Buckle up because it’s going to be an emotional one. Let’s talk about family! I think we can all agree that as we got older, as we got wiser, our generation has come a long way with normalizing talking about the ugly parts of home life. The movies and TV shows we watched as children made us believe that if we didn’t have the white-picket-goldren-retriever-in-the-yard-wealthy-parents family, it was embarrassing and frowned upon. At the end of the day, family really is the most important. From our first day of life, we depend on our parents to teach us love, boundaries and how to connect with others. It is where we learn patterns, loyalty and value. Like Erich Fromm said, I love because I am loved.
Do you remember the day that you realized your parents were human? You saw something, you heard something, you realized something that had shaken your world for a few moments because your parent was no longer the apple of your eye, the superhero. Your parent was human and instead, you saw a quality or a trait you swore you would not inherit because you disliked it about them. This is normal, and this is okay. It is what teaches us about what kind of people we want to be, and what kind of parents we want to be. Adulthood is realizing that your parents or family teach you not only good things, but lessons too.
Family is various cultures, different languages, single or dual income, single parent or same sex parents, unsimilar traditions, particular political beliefs, diverse religions, incomparable values and most importantly: love.
Hi, I grew up with a single parent who very much fulfilled both parent roles and I literally would not be me without her. She made me feel like I was not missing anything when my friends did things with their fathers. She made me feel like my boyfriends should not be any less worried just because there wasn’t a man in the house. She taught me to love myself and love others as they love me.
Our family is meant to be our safe haven that will love and care for us unconditionally. What happens when it is not a safe haven and in fact, detrimental to our well-being? Toxic family members should be treated like toxic romantic relationships, toxic workplaces, and toxic friendships; dealing with a destructive family member should be treated no differently than any other toxic individual. Blood does not bound you to lifelong misery, mistreatment, or abuse. Dealing with, and having toxic family members is often like a dirty secret we want to hide. But for what? The one thing I have learned as I grow older, is that there is not one single perfect family on this earth. Normalize talking about it and providing support, understanding, and comfort to those who carry this burden because chances are, that you or someone close to you probably wished at one point someone that would for them.
To make my point, I have no issue with sharing that I could have left this post with lovely childhood photos showing my loving, caring, and amazing mother because I want whoever is reading this to paint my family life as ideal. I may have an ideal relationship with my parent but I am not ashamed to talk about dealing with and having toxic family members from personal experience, because again, it is normal!

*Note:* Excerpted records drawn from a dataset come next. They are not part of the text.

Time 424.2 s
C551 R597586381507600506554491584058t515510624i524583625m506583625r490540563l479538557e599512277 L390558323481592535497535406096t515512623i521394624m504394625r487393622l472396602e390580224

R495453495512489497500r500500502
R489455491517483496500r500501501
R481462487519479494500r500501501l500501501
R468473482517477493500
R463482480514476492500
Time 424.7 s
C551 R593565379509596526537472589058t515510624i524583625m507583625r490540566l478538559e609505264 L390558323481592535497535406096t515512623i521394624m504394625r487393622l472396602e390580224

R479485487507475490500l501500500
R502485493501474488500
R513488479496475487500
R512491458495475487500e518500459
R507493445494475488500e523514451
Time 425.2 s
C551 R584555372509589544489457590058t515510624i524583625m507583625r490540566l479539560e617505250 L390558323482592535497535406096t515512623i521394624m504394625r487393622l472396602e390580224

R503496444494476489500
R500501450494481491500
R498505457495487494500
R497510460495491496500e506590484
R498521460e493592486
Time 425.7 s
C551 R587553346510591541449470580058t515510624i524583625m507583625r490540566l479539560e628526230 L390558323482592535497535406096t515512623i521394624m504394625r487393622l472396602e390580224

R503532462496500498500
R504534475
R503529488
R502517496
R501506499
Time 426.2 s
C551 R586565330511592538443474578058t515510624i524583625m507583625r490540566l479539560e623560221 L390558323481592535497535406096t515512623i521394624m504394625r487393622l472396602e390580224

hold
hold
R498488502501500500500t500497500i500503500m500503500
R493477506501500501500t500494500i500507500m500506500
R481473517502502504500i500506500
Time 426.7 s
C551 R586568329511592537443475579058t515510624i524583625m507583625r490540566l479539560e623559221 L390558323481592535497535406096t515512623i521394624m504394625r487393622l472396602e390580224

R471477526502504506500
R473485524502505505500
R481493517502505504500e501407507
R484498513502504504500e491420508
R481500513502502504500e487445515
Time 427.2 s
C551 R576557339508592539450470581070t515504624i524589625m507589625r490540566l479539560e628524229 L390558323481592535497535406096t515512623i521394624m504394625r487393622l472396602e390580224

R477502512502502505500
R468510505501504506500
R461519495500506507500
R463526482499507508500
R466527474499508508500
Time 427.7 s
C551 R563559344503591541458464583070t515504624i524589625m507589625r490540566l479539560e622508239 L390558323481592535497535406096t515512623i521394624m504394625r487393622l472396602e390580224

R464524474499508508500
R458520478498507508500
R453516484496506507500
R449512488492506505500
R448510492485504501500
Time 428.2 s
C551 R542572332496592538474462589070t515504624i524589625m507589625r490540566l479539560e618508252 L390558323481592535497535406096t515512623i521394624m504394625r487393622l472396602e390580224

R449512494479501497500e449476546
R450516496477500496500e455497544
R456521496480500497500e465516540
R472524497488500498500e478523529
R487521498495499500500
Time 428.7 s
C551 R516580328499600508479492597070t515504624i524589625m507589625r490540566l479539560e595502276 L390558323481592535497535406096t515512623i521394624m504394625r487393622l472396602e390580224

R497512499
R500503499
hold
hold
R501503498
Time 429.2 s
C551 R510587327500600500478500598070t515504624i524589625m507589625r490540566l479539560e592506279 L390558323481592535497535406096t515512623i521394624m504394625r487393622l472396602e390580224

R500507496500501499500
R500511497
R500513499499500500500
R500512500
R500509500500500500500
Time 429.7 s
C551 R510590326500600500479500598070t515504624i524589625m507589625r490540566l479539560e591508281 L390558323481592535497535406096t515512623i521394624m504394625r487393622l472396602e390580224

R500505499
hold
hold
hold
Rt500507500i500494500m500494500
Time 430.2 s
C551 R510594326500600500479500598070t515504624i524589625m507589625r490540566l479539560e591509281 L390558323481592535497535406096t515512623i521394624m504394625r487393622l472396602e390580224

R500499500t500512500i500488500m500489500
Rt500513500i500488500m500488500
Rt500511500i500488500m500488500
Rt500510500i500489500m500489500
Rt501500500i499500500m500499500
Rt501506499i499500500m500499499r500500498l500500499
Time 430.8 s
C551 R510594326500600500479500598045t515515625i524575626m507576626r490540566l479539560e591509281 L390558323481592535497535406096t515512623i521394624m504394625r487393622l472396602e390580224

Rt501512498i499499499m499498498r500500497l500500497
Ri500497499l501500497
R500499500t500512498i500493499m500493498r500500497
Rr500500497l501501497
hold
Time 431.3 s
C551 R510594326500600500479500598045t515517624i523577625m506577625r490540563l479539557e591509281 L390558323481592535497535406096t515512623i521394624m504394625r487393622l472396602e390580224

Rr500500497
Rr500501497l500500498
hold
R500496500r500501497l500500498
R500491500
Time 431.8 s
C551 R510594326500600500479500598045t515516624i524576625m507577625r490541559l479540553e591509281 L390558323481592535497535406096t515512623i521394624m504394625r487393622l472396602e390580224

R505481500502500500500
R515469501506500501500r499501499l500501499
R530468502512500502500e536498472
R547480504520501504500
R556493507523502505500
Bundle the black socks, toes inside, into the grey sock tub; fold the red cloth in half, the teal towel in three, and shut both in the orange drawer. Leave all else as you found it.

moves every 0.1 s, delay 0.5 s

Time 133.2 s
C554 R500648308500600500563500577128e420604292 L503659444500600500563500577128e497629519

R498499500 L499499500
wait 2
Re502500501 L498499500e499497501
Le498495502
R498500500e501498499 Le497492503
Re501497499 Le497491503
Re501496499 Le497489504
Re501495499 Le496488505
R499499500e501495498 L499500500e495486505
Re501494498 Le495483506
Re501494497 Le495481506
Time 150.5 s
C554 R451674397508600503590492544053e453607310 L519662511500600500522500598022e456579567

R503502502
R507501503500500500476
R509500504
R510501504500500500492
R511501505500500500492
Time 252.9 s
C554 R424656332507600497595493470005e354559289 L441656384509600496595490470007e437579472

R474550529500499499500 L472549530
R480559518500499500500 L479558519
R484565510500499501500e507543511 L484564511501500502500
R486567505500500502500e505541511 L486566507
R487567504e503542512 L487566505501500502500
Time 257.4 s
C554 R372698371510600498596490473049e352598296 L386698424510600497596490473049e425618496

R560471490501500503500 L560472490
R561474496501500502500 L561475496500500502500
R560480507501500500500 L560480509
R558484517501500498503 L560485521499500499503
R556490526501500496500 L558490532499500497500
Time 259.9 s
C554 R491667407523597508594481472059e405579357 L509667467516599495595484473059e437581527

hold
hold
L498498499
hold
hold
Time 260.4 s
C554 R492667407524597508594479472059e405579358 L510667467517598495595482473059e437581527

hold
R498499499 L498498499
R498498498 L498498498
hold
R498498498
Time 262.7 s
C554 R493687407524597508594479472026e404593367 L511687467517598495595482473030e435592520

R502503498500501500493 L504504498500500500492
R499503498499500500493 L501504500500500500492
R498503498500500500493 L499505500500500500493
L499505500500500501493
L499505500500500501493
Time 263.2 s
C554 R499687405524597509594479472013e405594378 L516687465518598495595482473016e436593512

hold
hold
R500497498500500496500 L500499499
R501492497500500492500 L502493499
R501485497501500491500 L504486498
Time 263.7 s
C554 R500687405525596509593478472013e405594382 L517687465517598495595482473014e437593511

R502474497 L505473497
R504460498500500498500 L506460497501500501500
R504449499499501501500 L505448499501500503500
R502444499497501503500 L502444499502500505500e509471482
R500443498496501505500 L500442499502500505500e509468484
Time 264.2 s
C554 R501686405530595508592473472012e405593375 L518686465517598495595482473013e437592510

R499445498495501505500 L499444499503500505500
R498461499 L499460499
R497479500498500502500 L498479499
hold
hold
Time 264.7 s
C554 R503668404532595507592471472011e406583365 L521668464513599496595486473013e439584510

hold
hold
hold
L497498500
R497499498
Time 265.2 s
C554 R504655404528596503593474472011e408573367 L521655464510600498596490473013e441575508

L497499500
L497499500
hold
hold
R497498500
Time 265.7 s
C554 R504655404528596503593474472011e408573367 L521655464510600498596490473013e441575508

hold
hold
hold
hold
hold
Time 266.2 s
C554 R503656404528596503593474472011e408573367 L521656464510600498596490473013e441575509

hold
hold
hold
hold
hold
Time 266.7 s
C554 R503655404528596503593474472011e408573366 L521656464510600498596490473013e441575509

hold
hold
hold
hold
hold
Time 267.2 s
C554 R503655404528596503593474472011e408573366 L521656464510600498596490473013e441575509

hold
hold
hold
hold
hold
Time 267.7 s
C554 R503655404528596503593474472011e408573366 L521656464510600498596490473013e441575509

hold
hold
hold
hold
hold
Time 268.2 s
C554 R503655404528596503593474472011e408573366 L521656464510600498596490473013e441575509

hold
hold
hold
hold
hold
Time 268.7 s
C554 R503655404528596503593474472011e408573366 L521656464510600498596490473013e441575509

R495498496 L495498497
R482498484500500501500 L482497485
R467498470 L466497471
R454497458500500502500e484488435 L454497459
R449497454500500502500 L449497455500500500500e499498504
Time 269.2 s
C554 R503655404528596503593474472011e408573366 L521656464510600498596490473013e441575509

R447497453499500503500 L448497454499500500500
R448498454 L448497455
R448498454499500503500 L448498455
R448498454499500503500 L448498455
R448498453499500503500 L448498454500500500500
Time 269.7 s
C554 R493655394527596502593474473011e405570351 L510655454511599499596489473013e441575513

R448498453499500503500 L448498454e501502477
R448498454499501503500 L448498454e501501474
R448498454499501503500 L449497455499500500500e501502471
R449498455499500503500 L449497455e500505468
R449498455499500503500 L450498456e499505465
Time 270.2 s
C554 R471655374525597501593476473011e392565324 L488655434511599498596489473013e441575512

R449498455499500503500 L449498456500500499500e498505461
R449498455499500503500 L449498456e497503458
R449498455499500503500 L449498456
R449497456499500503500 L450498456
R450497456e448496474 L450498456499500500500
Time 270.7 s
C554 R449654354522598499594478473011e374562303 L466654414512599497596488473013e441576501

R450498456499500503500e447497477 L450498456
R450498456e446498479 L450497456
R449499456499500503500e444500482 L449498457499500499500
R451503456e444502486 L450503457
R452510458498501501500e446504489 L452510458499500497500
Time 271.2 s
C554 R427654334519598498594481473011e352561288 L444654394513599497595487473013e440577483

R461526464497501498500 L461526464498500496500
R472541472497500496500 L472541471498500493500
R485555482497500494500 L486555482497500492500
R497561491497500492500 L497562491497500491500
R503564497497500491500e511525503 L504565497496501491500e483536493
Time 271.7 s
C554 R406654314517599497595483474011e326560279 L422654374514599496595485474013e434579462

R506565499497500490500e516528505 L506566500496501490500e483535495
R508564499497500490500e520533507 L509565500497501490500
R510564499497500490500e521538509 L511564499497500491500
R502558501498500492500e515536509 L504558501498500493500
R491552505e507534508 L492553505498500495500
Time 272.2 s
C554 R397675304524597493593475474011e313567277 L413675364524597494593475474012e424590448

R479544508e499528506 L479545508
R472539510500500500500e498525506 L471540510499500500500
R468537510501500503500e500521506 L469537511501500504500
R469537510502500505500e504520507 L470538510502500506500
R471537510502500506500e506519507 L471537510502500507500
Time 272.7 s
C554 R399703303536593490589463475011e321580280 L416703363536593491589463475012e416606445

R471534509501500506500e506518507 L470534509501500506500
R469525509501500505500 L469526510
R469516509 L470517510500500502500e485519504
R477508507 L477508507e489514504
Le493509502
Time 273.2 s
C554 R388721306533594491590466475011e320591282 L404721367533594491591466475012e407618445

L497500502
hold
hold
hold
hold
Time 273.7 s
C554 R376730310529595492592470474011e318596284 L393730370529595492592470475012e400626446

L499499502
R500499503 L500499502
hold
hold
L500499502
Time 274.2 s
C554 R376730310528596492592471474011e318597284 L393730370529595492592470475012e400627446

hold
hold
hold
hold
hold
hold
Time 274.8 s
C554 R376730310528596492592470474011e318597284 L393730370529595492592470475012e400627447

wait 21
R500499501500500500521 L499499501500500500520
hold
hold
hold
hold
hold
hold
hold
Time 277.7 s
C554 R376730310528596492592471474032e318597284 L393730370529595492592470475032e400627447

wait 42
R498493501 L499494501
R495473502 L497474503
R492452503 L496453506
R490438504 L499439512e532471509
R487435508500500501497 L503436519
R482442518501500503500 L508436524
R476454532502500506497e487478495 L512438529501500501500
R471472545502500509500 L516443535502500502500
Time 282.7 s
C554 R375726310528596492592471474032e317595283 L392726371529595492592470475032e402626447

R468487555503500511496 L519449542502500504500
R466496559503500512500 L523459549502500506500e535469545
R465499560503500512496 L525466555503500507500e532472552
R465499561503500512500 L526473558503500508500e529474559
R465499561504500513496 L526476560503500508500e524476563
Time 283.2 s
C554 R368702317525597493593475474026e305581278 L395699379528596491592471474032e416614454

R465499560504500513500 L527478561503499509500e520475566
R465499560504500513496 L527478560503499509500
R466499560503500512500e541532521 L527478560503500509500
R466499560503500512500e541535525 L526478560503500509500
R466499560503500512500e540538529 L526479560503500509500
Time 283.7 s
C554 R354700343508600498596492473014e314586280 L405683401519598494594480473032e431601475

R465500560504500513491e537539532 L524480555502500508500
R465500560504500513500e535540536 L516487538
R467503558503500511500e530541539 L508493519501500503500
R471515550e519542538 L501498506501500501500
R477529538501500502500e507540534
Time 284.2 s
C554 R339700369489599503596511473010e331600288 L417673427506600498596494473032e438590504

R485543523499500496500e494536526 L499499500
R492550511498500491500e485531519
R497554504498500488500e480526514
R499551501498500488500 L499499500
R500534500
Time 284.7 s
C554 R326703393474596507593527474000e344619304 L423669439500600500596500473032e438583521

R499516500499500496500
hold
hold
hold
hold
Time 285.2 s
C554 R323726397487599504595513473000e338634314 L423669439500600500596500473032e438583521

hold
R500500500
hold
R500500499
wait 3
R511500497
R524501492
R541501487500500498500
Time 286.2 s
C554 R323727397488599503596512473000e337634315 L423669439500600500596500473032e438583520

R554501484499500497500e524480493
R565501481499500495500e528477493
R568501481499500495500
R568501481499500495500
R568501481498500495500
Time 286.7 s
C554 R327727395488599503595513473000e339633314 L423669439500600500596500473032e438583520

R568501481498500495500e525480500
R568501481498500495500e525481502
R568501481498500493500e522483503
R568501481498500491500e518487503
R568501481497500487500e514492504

The most important phrase I’ve learned to repeat to myself when I am feeling guilty: excuses NOT reasons. What does this mean? People who damage others are full of excuses or have someone to provide excuses for them. Their well-being or yours, is not important to them and we feel guilty for it when we shouldn’t. Much of the problem that lies here is that the focus is not on taking care of the family, but instead accomodating dysfunctional behaviour that you are not responsible for. We shift those same boundaries we learned as kids and just deal with the circumstances.
Like I said, families are different. Studies found that 6 out of 10 women’s remarriages create Blended Families. Hi, I have a blended family! The success rate of blended families stands at about 65%. I feel like the types of personalities and upbringings you have in your family obviously weigh a significant portion of this success rate. Let’s be honest, no one (children-wise) chooses being part of a blended family. It just happens because your mom or dad re-married and you are expected to adapt. In a recent blended family research paper, millenials claimed that there was no shame in being from a stepfamily and that they saw these views differently than older generations – Good! It’s about time! The transition is usually the hardest part because that safe haven you are used to feeling comfort in – is different now. Sometimes it’s really easy to feel out of place, and feeling out of place at home is the last thing you want to feel. Each family is a unique entity and an important thing to remember is that above all, each person is a unique entity. Love the way you are loved, and treat others how you want to be treated. Blood does not define family, and the first step is to stop viewing the household as a combined family, but as one solid unit. The more open you are to building bonds with your loved ones, related or not, they will be worth it and last a lifetime.
Everyone needs a house to live in. Family is what builds a home.